Inverted bond yield curves. Declining global trade statistics. Reduced household spending in the United States and Canada.
The signs of an impending recession are beginning to grow.
With the global financial markets more integrated than ever before—a fact admonished by 2018’s financial contagion fears—it’s important to understand just how exactly financial indicators like the bond yield curve can affect the TSX Venture.
The Relationship Between Bond Yield Curves And The TSX Venture
The bond yield curve refers to the interest rates of debts with differing maturities, ranging anywhere from 3-month securities to 30-year securities. When this curve inverts, it means that short term interest rates are higher than long term interest rates—a situation that’s far from normal, especially considering that people typically want to get more out of a long term investment than a short term one.

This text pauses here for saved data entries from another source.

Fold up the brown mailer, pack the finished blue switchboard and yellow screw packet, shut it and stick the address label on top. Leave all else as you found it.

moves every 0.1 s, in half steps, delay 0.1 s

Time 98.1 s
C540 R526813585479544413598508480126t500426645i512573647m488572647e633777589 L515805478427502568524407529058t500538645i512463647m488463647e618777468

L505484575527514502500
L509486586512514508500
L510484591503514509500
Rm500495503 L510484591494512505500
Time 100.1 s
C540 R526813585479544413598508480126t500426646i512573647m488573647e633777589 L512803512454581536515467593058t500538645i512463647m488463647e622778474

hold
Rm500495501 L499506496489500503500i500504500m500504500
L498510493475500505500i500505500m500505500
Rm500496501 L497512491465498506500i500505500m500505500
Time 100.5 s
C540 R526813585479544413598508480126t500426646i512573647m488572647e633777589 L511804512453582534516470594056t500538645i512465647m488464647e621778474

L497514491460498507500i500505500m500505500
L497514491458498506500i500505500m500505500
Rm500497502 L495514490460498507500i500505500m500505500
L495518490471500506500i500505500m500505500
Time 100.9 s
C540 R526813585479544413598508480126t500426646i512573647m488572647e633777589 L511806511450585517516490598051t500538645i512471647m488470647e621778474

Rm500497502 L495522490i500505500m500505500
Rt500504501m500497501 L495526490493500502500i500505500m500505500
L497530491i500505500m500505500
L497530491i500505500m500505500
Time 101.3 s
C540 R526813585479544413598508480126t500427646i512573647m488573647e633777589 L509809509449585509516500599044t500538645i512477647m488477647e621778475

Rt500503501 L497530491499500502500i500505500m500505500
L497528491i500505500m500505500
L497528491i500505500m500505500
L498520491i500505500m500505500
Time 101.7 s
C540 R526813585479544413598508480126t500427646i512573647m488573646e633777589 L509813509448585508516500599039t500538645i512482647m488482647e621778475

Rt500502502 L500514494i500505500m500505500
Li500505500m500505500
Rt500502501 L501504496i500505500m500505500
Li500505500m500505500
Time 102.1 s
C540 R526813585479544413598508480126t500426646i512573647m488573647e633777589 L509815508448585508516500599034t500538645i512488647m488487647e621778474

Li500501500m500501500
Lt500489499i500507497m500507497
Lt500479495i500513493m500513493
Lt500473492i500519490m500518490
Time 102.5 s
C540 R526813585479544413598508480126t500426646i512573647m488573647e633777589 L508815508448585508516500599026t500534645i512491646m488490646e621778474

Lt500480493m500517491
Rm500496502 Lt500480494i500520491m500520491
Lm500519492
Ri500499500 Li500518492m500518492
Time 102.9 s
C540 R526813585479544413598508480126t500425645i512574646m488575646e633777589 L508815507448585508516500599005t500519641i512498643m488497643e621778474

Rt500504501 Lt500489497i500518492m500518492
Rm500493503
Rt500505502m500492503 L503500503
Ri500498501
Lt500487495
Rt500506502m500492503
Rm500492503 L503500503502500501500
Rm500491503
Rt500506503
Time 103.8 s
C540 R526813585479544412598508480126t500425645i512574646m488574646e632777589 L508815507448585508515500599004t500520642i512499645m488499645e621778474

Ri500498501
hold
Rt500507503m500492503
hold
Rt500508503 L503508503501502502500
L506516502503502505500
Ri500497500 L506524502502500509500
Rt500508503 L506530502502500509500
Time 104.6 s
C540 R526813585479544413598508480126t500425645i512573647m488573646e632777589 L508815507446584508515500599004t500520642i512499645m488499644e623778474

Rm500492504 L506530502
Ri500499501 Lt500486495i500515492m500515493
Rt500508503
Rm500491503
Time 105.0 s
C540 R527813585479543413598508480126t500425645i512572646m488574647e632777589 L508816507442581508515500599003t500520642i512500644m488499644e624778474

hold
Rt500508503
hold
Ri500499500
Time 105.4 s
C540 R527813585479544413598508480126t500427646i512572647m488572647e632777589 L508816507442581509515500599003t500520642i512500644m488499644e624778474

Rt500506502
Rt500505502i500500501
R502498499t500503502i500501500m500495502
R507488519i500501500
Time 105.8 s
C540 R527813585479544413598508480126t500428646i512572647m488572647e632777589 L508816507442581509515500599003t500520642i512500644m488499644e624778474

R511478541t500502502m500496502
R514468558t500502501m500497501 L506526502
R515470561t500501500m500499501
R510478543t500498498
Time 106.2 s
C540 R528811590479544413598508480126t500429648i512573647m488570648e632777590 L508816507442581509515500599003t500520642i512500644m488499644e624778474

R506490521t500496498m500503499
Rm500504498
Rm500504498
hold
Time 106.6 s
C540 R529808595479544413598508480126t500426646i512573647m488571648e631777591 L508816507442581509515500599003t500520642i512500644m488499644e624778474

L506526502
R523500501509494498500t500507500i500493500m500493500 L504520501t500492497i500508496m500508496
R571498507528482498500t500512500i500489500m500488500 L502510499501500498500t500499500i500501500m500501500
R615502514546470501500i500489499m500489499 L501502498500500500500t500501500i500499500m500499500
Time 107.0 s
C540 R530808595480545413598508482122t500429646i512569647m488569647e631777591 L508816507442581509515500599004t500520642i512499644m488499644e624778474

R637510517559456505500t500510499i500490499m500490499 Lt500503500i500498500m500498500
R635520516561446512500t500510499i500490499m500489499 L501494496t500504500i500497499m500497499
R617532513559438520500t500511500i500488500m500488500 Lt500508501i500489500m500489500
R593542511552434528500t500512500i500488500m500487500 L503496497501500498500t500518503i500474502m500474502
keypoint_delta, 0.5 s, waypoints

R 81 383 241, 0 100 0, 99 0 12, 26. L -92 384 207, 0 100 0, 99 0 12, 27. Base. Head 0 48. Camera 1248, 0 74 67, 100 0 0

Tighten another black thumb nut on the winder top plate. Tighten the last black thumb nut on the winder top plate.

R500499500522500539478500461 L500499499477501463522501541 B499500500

Considering that bond yield curve inversions are historically a predictor of recession within 15 months of their arrival, they tend to send more
N.B. It was November 2007—15 months after the 2006 bond yield inversion—when the TSX Venture first began its protracted slide. By the end of 2008, the Venture had eroded over 77%.
As investors begin to believe that the economy is heading into recession and the central banks are about to cut interest rates, investors flee from equities into long-term securities. This is due to the fact that investors are able to lock in higher long-term yield bond rates before central banks cut them later, and because bonds in general are deemed as “safer” investments than equities.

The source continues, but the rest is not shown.